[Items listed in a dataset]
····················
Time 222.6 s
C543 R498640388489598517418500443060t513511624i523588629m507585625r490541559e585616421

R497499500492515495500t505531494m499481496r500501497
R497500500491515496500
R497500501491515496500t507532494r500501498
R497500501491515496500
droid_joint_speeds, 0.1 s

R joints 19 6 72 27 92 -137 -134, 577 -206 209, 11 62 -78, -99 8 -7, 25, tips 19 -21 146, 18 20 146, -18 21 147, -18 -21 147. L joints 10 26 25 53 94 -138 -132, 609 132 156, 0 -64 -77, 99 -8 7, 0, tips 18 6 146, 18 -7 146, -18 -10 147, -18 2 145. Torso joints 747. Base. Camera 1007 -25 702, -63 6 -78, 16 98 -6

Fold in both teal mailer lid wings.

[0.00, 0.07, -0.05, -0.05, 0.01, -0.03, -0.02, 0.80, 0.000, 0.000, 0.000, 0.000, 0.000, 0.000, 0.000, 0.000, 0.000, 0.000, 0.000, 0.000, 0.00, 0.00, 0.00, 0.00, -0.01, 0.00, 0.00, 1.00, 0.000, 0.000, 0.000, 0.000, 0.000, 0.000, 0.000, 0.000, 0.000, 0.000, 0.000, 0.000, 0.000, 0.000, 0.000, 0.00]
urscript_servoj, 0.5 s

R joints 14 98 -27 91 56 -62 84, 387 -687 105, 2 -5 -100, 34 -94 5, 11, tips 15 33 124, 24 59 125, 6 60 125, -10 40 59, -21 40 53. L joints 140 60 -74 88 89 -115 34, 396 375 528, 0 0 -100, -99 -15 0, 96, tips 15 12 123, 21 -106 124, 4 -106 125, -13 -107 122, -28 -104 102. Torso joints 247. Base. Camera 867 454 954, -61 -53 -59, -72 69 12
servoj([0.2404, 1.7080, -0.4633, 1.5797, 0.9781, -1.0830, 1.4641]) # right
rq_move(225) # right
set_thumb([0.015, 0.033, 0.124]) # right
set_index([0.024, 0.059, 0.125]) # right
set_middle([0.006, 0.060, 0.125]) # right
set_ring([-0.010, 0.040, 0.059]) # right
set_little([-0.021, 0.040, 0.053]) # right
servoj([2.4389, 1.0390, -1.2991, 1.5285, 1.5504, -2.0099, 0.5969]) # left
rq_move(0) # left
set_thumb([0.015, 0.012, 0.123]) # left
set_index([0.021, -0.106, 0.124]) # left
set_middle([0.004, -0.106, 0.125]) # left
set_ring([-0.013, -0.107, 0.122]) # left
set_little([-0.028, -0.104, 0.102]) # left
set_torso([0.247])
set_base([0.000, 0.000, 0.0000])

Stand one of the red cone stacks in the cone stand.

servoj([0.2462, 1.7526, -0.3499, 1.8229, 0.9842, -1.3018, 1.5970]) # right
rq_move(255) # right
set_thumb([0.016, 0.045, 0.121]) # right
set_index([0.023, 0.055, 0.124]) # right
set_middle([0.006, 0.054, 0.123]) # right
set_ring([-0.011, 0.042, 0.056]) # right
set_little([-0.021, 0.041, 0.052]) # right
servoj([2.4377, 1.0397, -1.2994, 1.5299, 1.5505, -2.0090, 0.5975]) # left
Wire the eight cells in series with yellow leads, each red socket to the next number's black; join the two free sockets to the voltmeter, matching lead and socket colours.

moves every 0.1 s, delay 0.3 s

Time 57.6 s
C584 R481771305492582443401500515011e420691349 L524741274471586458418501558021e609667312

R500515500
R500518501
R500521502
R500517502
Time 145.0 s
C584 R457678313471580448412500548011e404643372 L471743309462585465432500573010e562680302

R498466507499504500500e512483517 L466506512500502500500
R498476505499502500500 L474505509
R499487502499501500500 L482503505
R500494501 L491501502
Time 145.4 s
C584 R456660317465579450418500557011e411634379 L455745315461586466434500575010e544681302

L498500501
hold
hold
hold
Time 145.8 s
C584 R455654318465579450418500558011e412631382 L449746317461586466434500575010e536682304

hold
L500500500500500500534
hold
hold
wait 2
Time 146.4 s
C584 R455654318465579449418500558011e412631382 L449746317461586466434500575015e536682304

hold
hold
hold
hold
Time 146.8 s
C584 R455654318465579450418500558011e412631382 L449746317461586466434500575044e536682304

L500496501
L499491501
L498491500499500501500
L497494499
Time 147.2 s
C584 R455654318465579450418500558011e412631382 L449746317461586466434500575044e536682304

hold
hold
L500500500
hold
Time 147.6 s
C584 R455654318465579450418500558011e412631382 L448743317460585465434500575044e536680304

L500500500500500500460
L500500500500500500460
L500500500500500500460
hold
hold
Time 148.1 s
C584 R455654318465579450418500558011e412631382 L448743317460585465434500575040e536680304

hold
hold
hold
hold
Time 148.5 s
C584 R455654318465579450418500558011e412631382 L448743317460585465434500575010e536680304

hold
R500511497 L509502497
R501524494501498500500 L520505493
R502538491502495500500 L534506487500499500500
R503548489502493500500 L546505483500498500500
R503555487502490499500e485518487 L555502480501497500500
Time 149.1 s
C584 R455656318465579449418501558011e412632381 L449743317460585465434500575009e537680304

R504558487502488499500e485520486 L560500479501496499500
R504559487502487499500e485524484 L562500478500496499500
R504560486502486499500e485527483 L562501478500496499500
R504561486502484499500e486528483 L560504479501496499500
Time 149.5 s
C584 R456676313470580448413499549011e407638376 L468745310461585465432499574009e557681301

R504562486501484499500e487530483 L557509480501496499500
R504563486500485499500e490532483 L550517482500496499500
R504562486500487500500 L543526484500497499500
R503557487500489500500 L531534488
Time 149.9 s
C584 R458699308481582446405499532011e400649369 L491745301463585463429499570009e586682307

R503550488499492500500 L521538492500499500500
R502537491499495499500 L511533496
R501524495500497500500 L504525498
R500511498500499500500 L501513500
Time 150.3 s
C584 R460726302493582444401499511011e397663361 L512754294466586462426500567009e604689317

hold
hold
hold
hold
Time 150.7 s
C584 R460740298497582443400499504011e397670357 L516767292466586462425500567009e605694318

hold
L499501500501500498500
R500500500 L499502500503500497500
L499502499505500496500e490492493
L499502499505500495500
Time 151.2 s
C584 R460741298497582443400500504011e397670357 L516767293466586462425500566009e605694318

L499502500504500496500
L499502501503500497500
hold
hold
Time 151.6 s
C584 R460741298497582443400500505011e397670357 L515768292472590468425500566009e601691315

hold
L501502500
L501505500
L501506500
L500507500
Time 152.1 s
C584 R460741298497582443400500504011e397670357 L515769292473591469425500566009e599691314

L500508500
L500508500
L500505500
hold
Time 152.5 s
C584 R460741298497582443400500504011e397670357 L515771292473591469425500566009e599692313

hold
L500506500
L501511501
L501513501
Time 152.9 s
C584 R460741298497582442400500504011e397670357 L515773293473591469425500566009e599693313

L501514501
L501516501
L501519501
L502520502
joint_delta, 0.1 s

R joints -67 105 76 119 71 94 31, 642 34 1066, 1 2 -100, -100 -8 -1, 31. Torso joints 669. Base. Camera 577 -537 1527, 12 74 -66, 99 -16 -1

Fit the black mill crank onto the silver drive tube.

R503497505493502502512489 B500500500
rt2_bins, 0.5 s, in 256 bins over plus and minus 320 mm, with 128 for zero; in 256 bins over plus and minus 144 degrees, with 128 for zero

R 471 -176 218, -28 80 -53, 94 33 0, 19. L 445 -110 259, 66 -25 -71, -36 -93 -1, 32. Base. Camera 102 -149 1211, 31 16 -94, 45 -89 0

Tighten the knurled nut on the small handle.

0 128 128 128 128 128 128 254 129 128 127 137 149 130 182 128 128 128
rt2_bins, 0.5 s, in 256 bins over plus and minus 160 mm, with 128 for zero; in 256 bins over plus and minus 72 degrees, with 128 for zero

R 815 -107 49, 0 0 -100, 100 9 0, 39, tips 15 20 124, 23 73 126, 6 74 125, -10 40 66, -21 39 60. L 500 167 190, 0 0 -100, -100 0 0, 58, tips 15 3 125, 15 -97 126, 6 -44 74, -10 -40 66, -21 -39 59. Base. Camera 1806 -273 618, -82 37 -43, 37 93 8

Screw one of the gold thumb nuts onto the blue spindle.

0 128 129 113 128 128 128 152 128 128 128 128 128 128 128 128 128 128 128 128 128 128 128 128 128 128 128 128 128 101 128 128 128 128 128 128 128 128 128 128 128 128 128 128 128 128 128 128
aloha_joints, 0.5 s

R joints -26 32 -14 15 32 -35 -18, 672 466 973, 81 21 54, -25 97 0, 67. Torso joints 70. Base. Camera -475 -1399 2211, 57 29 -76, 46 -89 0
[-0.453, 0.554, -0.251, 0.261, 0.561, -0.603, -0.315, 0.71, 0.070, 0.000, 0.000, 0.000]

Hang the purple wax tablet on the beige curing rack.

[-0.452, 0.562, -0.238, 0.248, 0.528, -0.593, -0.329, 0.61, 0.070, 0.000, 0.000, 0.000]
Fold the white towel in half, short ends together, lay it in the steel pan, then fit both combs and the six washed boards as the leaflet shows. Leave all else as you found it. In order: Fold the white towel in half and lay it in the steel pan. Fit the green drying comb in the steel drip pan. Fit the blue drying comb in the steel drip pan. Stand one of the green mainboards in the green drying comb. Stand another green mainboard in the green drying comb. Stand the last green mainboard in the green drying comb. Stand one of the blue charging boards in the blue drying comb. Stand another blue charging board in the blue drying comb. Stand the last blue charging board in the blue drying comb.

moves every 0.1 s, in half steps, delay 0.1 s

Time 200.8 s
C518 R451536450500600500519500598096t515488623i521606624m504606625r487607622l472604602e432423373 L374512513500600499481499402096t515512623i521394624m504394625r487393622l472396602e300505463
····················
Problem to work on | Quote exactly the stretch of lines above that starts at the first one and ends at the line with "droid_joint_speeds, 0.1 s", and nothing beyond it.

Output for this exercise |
Time 222.6 s
C543 R498640388489598517418500443060t513511624i523588629m507585625r490541559e585616421

R497499500492515495500t505531494m499481496r500501497
R497500500491515496500
R497500501491515496500t507532494r500501498
R497500501491515496500
droid_joint_speeds, 0.1 s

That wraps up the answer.